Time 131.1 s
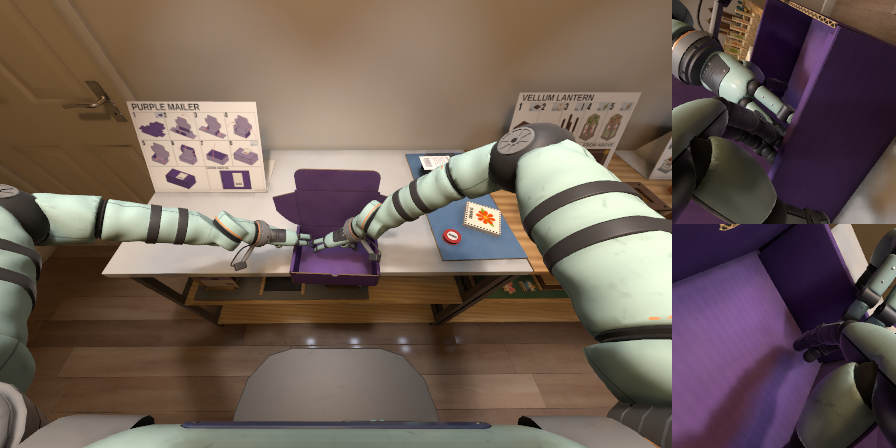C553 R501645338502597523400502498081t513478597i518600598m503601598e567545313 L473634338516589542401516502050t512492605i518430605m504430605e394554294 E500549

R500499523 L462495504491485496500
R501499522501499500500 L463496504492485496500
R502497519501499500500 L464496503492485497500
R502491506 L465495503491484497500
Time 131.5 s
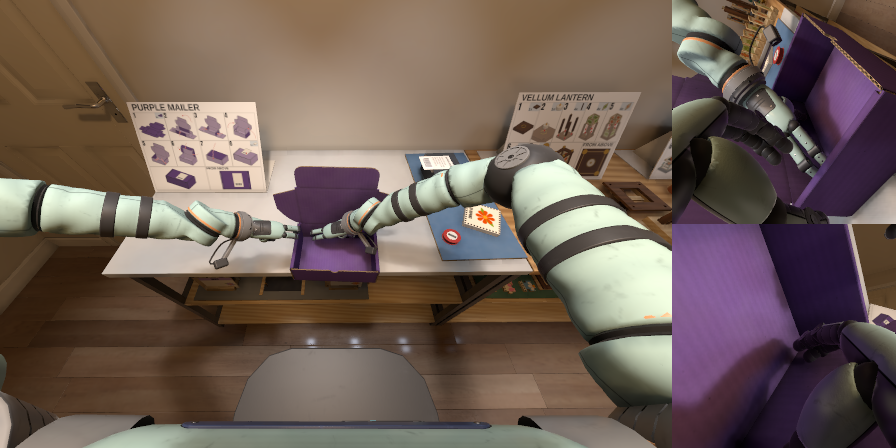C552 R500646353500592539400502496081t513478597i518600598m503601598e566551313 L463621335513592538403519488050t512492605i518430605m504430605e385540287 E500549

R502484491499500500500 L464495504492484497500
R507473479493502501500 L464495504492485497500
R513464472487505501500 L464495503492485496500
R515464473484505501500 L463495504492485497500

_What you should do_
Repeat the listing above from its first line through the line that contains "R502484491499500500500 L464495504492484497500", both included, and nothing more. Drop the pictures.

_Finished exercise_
Time 131.1 s
C553 R501645338502597523400502498081t513478597i518600598m503601598e567545313 L473634338516589542401516502050t512492605i518430605m504430605e394554294 E500549

R500499523 L462495504491485496500
R501499522501499500500 L463496504492485496500
R502497519501499500500 L464496503492485497500
R502491506 L465495503491484497500
Time 131.5 s
C552 R500646353500592539400502496081t513478597i518600598m503601598e566551313 L463621335513592538403519488050t512492605i518430605m504430605e385540287 E500549

R502484491499500500500 L464495504492484497500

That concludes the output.